---
name: datalad-push
description: >
  Auto-invoke when the user wants to transfer saved dataset state to a remote, publish
  a dataset, upload annexed content to a sibling, share changes with collaborators, or
  push to GitHub, OSF, or other storage. Trigger on "push to remote", "publish dataset",
  "upload to sibling", "share changes", "push to GitHub", "send to storage", or
  /datalad-push. Do NOT trigger for plain git push in repos without DataLad context.
argument-hint: --to <sibling> [--data {nothing|anything|auto-if-wanted}] [-r]
user-invocable: true
disable-model-invocation: false
allowed-tools: Read, Bash, Glob
---

# Skill: datalad-push

Transfer saved dataset state — git history and/or annexed file content — to a configured
sibling (remote). Respects publish-depends ordering so annexed data reaches storage
before git history reaches the git host.

## Steps

1. **Verify DataLad context** — check for `.datalad/` in the current directory or a
   parent:
   ```bash
   ls .datalad/ 2>/dev/null
   ```
   If no dataset is found, inform the user and stop.

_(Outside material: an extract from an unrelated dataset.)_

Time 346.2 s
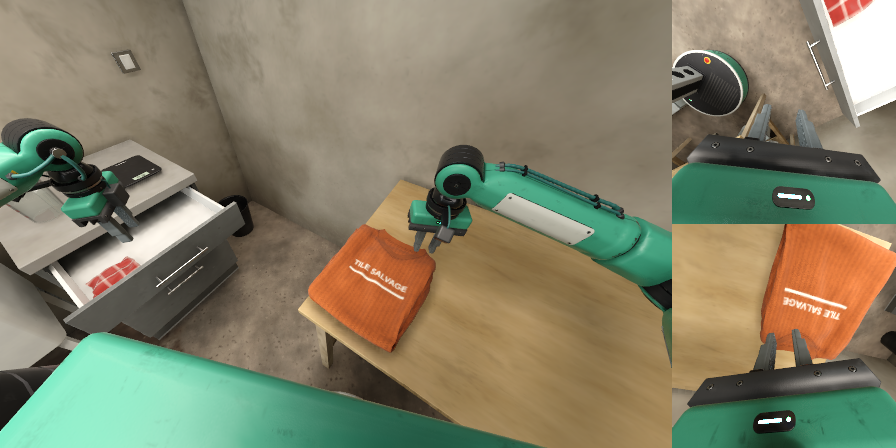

2. **Check for uncommitted changes** — run `datalad status`:
   ```bash
   datalad status
   ```
   If the working tree is dirty, warn:
   > "There are unsaved changes. Push will only transfer already-committed state. Save
   > first with `datalad save -m '...'`?"
   Wait for the user to save or confirm they want to push the current committed state.

3. **Identify target sibling** — read from `$ARGUMENTS`. If not provided, list available
   siblings and ask which one to push to:
   ```bash
   datalad siblings
   ```

4. **Determine data mode** — present the choice:
   - **auto-if-wanted** (default): pushes only content the sibling has declared it wants
     via its `annex-wanted` expression. This is the default but **only works when the
     sibling has `annex-wanted` configured** — if not configured, no content will be pushed
   - **nothing**: push git history only, skip all annexed content
   - **anything**: push all locally present annexed content regardless of wanted rules

   Ask if annexed data handling is unclear from context.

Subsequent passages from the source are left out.